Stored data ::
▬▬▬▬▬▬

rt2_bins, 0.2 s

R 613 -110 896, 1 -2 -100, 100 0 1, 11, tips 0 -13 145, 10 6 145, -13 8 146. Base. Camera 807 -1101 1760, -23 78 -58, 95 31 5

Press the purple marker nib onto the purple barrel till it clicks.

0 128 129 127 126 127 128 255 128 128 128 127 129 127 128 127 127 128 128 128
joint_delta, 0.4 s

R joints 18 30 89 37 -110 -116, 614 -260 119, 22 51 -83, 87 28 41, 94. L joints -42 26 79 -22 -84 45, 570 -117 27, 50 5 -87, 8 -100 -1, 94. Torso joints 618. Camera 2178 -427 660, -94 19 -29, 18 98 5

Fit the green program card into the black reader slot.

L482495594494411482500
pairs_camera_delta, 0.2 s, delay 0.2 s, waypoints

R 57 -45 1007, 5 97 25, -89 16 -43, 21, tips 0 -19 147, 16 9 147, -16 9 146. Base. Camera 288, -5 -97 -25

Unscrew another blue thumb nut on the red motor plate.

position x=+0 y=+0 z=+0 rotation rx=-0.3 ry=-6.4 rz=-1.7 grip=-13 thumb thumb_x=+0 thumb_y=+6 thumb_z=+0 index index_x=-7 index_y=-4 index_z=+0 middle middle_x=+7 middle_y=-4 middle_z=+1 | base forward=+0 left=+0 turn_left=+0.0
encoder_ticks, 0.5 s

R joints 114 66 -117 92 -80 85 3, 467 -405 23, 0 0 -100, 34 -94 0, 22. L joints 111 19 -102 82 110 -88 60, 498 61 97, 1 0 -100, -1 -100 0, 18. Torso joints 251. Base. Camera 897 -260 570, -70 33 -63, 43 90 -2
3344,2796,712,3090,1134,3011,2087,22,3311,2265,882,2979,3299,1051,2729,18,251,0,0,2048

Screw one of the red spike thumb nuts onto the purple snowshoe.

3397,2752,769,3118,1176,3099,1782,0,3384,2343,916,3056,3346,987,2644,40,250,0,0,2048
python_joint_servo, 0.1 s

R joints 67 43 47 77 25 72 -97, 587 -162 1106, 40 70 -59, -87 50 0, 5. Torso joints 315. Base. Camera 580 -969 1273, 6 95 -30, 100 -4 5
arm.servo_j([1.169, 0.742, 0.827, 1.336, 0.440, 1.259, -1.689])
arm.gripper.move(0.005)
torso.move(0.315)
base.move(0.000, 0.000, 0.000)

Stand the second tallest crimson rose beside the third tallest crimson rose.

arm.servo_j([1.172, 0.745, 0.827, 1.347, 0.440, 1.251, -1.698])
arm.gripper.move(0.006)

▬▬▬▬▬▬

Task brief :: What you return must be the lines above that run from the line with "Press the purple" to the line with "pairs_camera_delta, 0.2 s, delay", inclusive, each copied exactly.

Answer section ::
Press the purple marker nib onto the purple barrel till it clicks.

0 128 129 127 126 127 128 255 128 128 128 127 129 127 128 127 127 128 128 128
joint_delta, 0.4 s

R joints 18 30 89 37 -110 -116, 614 -260 119, 22 51 -83, 87 28 41, 94. L joints -42 26 79 -22 -84 45, 570 -117 27, 50 5 -87, 8 -100 -1, 94. Torso joints 618. Camera 2178 -427 660, -94 19 -29, 18 98 5

Fit the green program card into the black reader slot.

L482495594494411482500
pairs_camera_delta, 0.2 s, delay 0.2 s, waypoints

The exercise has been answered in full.